Neriney Moreira e o bule

Mas o ponto alto definitivamente ficou com as duas companhias que não foram encarregadas de dar vida a algum texto do TUOV, mas sim que já haviam feito peças próprias a partir desses textos. A primeira delas foi a Cambada de Teatro em Ação Direta Levanta Favela, que, vinda especialmente de Porto Alegre para a comemoração dos 50 anos do TUOV, apresentou sua peça de teatro de rua “Sepé: Guarani Kuery Mbaraeté!”, uma livre adaptação de “A Lenda de Sepé Tiarajú”.

Mesmo com o frio e o vento gelado que tomava conta do espaço aberto no terreno do TUOV na tarde de domingo, a apresentação do grupo contou com um grande público que ouviu, como diz o grupo”(...) o que os livros de história não contam, ao contrário do que conta a história oficial da derrota dos indígenas guarani na batalha de Caiboaté em São Gabriel, a história contada pelos indígenas de hoje mostra um povo forte e valente que continua resistindo culturalmente e que cresce cada vez mais.”

A montagem da peça parte de um processo de pesquisa da Cambada sobre a dramaturgia do TUOV que já contou com adaptações de “Corinthians, Meu Amor”, “Rei Momo” e “A Revolta da Chibata”. O grupo chega à necessidade de contar a história de Sepé a partir da discussão sobre a situação dos povos indígenas no Brasil. Como dizem no programa: “Ainda no ano de 2013, com a crescente ameaça de perda de territórios indígenas, surge a necessidade de realizar uma montagem para teatro de rua que pudesse compartilhar com o público outra visão de mundo, apoiada na reexistência e resiliência do povo indígena”. O resultado é impressionante.

Cambada Teatral Levanta Favela

E, encerrando o evento, foi a vez da Brava Companhia, trazendo a sua própria versão de “Corinthians, Meu Amor”. Muito mais do que simplesmente adaptar o texto ou lhe dar uma roupagem “atual”, a Brava recriou completamente a peça original, colocando o tema do futebol como o ponto de partida para uma profunda discussão sobre a luta de classes em diferentes níveis, incluindo o papel da polícia e a forma como o “pão e circo” do futebol é usado pela classe dominante para apaziguar conflitos sociais e também para criar divisões no interior da classe trabalhadora, jogando corinthianos contra palmeirenses e são paulinos enquanto o chicote da exploração continua estalando no lombo dos trabalhadores.
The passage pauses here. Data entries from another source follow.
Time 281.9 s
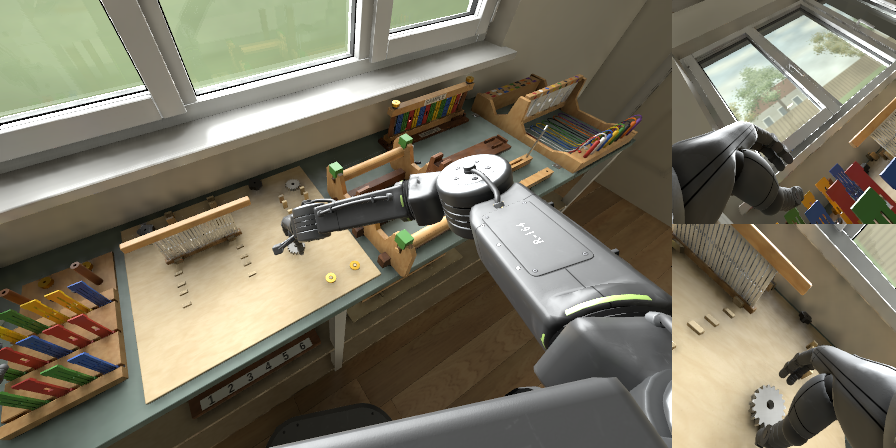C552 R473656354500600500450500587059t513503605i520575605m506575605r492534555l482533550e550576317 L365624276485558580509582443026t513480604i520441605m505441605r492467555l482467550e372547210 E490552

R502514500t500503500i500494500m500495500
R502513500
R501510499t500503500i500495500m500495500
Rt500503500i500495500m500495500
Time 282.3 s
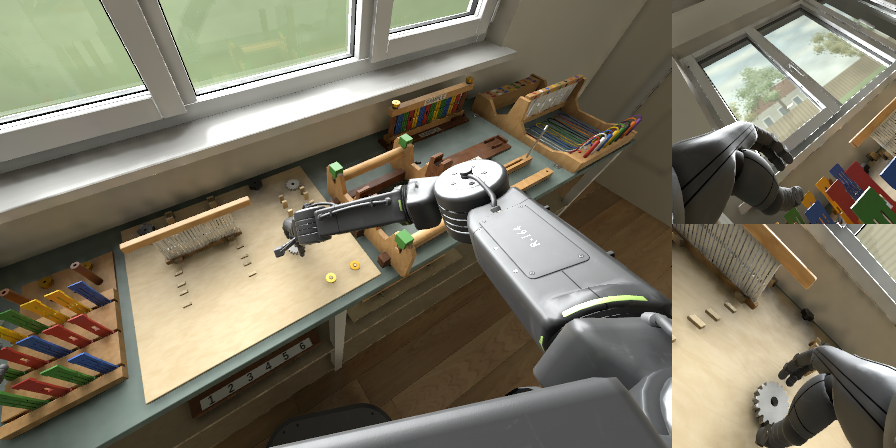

Com o maior público do evento, a peça da Brava começou com churrasco, cerveja, cachaça e tubaína para o público, e terminou com a encenação da luta de classes em uma alegoria da partida de futebol, propondo ao público reflexões ainda mais profundas do que as que vinham no texto original do TUOV, escrito originalmente como um roteiro para cinema.

Brava Companhia

A herança e a tradição do TUOV seguem vivos e atuantes em cada grupo que desafie a hegemonia de um teatro que segue sendo, como a cultura e a arte em geral, um privilégio das classes dominantes. Na tradição do teatro de grupo de São Paulo, nos teatros de rua e na luta de tantos grupos que, contra todas as dificuldades, se mantém na resistência ao lado dos explorados e oprimidos desse mundo. Fazem hoje o que o TUOV há 50 anos faz, como exemplo e inspiração.

“Sou que nem soca de cana
Me cortem
que eu nasço sempre”

Longa vida ao TUOV!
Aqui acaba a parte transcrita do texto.